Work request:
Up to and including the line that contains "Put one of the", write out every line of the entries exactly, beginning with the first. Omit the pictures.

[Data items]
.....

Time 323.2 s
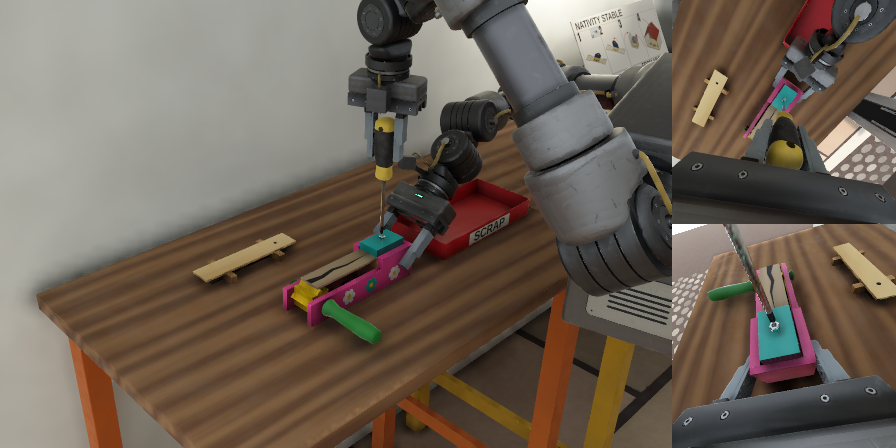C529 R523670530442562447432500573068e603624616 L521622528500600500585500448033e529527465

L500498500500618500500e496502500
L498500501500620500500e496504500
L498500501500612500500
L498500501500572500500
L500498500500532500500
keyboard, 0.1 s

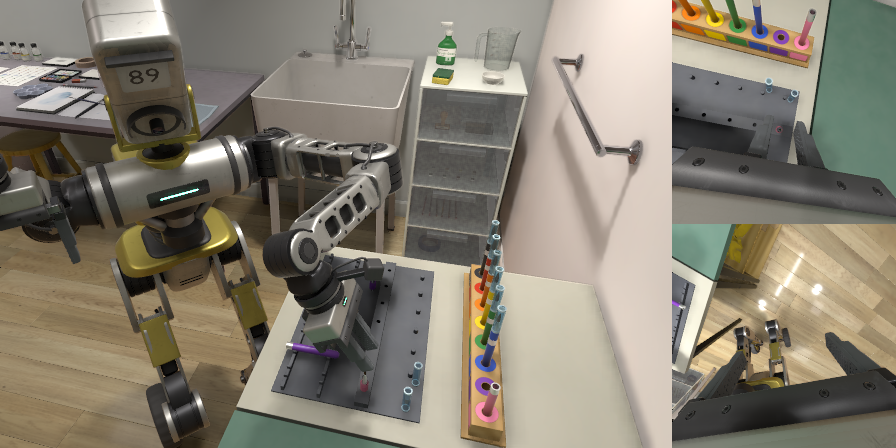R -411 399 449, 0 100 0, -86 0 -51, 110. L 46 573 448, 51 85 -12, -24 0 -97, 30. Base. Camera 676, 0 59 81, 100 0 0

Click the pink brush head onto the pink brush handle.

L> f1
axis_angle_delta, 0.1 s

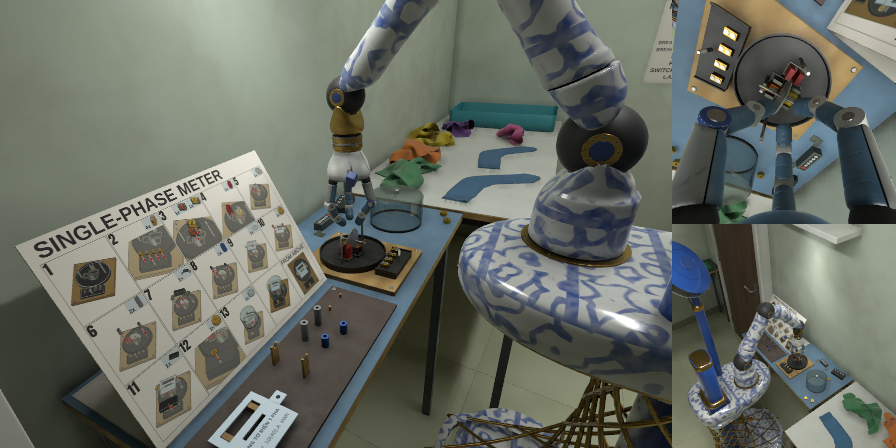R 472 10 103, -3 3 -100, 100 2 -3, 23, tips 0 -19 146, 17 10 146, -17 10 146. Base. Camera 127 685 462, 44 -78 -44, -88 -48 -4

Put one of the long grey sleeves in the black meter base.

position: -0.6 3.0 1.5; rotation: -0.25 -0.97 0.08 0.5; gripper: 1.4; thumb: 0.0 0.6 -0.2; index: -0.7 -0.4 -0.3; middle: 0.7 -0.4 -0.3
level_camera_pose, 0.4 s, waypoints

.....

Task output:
Time 323.2 s
C529 R523670530442562447432500573068e603624616 L521622528500600500585500448033e529527465

L500498500500618500500e496502500
L498500501500620500500e496504500
L498500501500612500500
L498500501500572500500
L500498500500532500500
keyboard, 0.1 s

R -411 399 449, 0 100 0, -86 0 -51, 110. L 46 573 448, 51 85 -12, -24 0 -97, 30. Base. Camera 676, 0 59 81, 100 0 0

Click the pink brush head onto the pink brush handle.

L> f1
axis_angle_delta, 0.1 s

R 472 10 103, -3 3 -100, 100 2 -3, 23, tips 0 -19 146, 17 10 146, -17 10 146. Base. Camera 127 685 462, 44 -78 -44, -88 -48 -4

Put one of the long grey sleeves in the black meter base.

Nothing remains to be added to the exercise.